Think of the poor truck stop hookers, what will this do to the economy.... were doomed.
Well actually, there's a silver lining. The Prices for BJs, HJs and ZJs will go down. Condom half full folks...
The trucks drive too fast anyway,, I am glad they are slowing down....
Oh and BTW, why do we:
1) On the one hand we spend billions of dollars trying to reduce variability in car speeds:
2) On the other hand we have two speed limits?
I thought you were about to say "Why do we park in a driveway and drive on a parkway?"
The people who decide these things are much smarter than you. So just stfu about it.
Did you see the white cop bounce the black girl out of her desk yet?? Now that's fucking news.
Hopefully this will reduce the number of Sikh and Paki drivers on the road. [fingers crossed]
Tired of having them drain the cream dispensers at the truck stops?
Unfortunately they will be the ones working. Whitey will be laid off.
wow, I can't believe that you would say this before me.......
I was gonna say it.
baltic dry index, trucking, empty container ratios..real world measurements that can't easily be faked. oh well, we know where we're headed and have know for years from an austrian standpoint. coming soon to a lot near you.. plenty o cheap trucks and planty o cheap drivers.

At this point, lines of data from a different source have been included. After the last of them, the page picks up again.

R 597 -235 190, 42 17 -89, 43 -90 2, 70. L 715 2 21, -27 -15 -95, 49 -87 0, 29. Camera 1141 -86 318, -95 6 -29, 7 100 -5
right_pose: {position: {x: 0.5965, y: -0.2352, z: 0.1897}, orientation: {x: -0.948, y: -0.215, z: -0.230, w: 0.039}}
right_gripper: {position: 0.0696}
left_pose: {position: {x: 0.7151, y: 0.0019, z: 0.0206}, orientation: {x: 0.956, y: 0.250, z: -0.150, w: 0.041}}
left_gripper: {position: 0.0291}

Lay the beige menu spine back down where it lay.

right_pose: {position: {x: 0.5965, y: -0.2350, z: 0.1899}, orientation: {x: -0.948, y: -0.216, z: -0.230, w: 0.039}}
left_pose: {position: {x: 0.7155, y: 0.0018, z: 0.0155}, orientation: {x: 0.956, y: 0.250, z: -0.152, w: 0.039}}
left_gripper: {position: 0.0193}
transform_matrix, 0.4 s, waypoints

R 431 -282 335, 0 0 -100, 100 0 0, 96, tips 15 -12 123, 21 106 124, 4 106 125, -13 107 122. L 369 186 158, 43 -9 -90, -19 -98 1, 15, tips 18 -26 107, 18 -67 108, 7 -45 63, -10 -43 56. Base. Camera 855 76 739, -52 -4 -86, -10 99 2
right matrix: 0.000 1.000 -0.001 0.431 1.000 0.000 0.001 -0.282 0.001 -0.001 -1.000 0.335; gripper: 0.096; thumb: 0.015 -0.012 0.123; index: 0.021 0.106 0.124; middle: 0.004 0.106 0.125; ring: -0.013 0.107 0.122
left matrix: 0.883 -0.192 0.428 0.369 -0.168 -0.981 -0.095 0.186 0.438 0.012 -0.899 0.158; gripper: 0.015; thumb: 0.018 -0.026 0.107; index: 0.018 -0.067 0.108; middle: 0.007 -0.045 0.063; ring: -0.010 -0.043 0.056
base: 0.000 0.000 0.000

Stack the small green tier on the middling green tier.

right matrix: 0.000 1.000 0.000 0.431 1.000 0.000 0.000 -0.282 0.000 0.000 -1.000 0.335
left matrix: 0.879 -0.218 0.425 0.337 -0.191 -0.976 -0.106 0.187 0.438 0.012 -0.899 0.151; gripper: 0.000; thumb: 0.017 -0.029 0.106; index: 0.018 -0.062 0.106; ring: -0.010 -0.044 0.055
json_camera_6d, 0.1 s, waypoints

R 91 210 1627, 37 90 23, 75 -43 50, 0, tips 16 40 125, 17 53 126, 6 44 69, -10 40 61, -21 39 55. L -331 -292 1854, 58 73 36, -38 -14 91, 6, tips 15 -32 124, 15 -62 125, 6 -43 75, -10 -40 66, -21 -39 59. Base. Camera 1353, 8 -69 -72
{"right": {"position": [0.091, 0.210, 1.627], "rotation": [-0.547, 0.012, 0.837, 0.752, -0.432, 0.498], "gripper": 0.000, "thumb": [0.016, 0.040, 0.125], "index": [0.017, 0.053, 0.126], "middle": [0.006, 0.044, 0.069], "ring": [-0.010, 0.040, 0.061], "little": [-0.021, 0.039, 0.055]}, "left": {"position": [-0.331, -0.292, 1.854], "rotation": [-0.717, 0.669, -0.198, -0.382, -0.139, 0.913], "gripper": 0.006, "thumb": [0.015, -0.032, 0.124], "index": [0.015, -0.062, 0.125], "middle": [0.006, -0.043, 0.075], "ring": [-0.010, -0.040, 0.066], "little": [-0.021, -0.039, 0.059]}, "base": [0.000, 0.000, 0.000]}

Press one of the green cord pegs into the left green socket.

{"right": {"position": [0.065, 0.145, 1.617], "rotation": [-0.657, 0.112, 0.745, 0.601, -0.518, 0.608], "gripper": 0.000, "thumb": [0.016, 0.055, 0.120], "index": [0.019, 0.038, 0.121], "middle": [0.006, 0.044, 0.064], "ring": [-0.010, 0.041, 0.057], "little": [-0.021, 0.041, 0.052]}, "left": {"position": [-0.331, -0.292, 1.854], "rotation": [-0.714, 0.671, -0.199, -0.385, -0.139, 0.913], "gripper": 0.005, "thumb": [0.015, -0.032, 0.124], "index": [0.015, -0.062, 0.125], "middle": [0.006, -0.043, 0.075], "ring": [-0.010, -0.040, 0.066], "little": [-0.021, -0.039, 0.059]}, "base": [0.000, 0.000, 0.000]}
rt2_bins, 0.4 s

And as they can't be faked, should be outlawed. We just can't revive public confidence as long as this kind of data is allowed to be freely communicated. Obviously this is going to require further refinement and redefinition of terms like recovery and prosperity. Lets put a call in to the Ministry of Truth and get this shit straightened out pronto!
I'm sure they'll find a way to seasonally adjust a truck.

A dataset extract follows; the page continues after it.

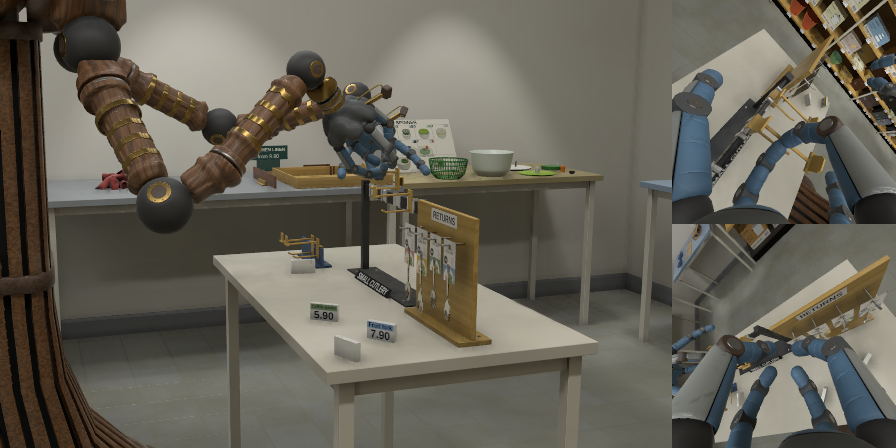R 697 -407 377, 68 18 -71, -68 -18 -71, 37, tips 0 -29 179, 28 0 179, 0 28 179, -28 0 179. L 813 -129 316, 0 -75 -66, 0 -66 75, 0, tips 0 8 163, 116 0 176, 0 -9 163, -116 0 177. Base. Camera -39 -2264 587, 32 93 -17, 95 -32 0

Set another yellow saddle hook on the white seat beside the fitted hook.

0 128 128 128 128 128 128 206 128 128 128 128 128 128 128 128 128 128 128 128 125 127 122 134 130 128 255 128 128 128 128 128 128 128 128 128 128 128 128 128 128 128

Seeing as how there is a large percentage of truck just to maintain everyday life - food, fuel, necessites, this means that demand for extras to be transported has fallen through the floor. - As a side note, was into the chainsaw dealer and seen note for christmas trees - wanted 100,000 7 to 12 foot trees in good condition delivered to yard for 30,000 CDN dollars. That is 30 cents per tree. Can not see those loads being filled and transported.

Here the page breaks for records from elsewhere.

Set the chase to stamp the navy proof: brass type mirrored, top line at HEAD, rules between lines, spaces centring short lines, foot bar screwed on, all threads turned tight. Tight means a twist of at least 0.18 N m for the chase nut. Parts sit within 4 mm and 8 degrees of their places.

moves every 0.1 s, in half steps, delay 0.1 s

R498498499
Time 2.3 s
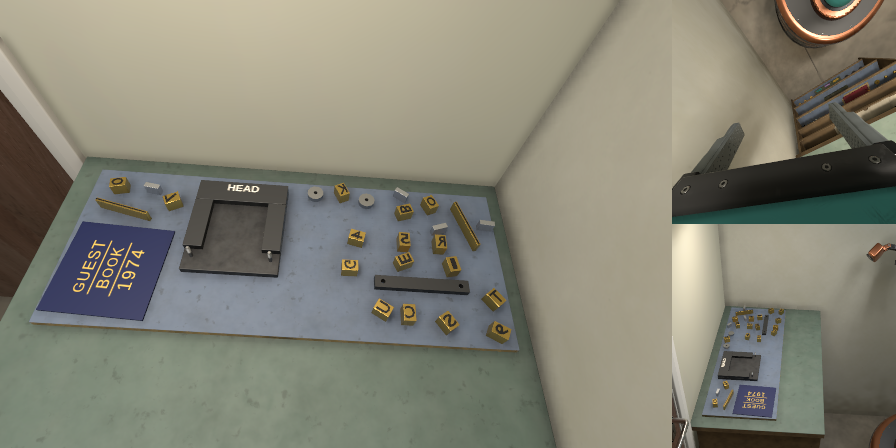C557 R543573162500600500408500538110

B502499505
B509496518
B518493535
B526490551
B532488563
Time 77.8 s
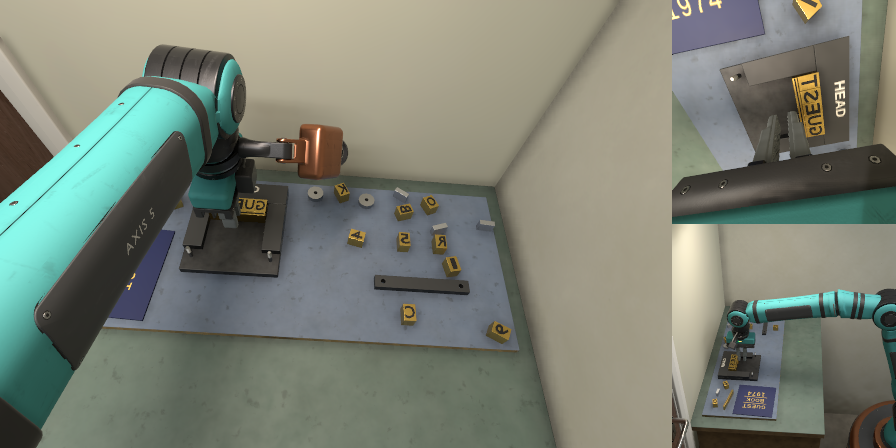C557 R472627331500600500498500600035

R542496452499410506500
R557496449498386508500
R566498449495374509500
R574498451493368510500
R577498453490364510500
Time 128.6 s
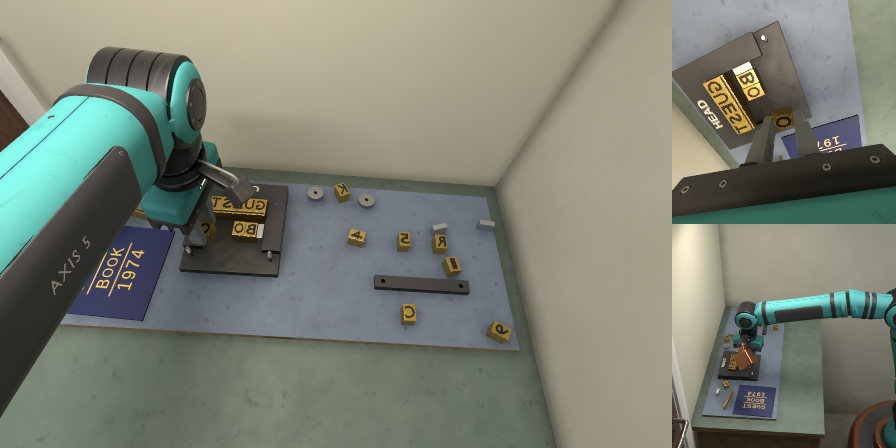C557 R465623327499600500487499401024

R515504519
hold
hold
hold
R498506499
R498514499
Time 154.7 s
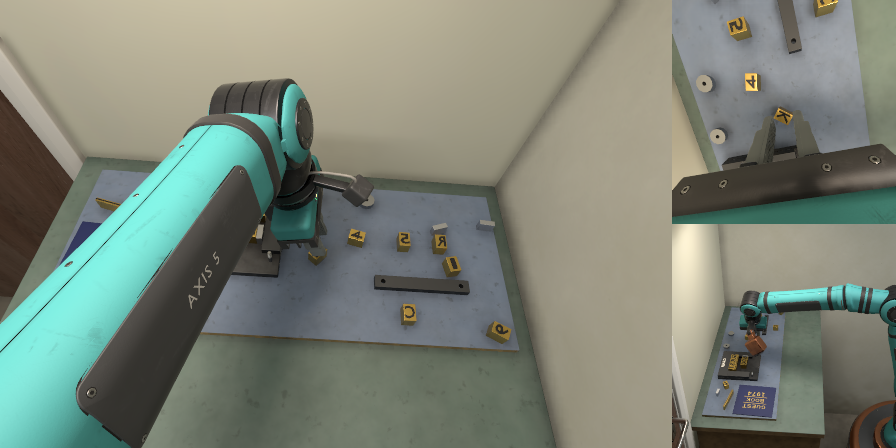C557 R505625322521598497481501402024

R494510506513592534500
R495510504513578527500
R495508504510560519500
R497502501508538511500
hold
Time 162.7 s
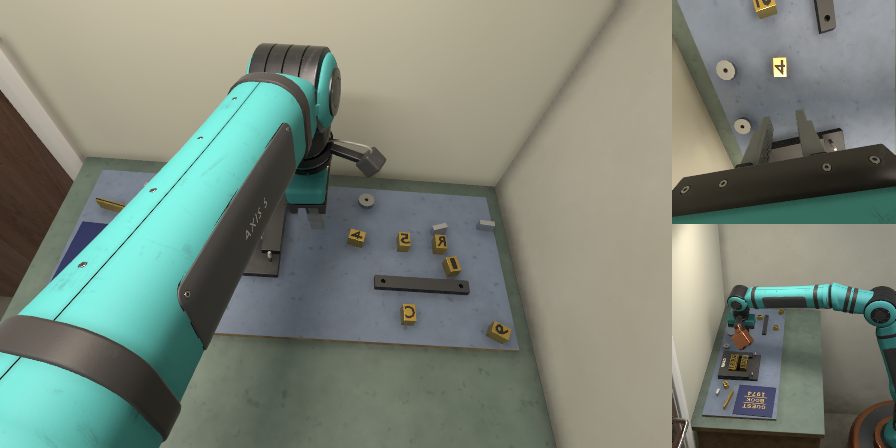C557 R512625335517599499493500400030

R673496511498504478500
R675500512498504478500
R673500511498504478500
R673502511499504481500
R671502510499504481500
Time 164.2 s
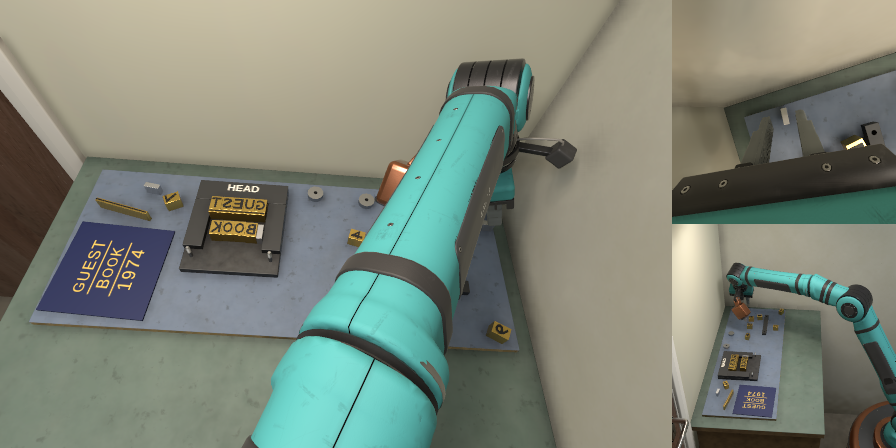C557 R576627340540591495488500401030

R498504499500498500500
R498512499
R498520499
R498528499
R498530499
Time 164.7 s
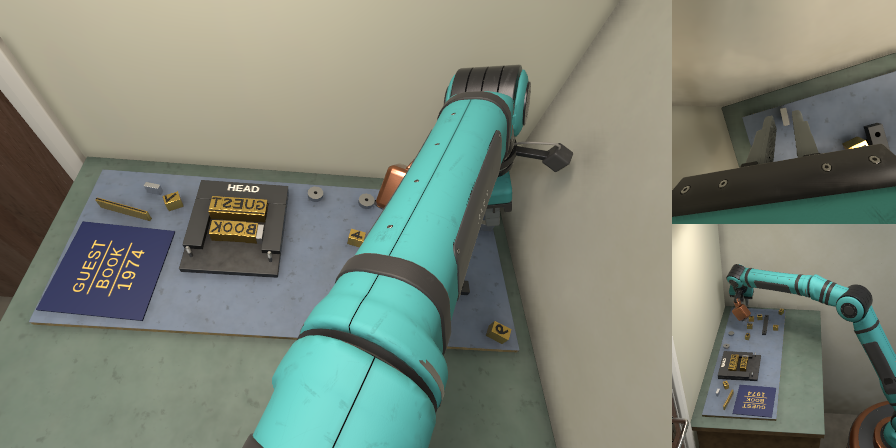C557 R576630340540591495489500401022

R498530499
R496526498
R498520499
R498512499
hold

Here's another view of the BDI...
Appears rather bullish. The ramp up begins at 330 est. Mke sure you get yours.
I've thinking about getting my class A and doig over he roa driving. Now, I don't know.
Think hard. While you will probably always have work, the easy money is gone. A few years ago starting drivers could make 60k now it's around 40. If you want to make 70+ you need 2 million plus accident free miles. Life on the road is not for everyone, you will either love it or it will ruin you. Good Luck
And soon the drivers will be idle as new software takes over that job.
Design and repair seem 2 B the only industrial jobs truly resistant to automation.
Not that there aren't algorithms...
Robots.
Nice.
Now for the wet work.
http://www.bloomberg.com/quote/BDIY:IND
The T vee said everything is Awsome!!!!!!
A major recession and we won't get out of it for at least 5 years, just wait.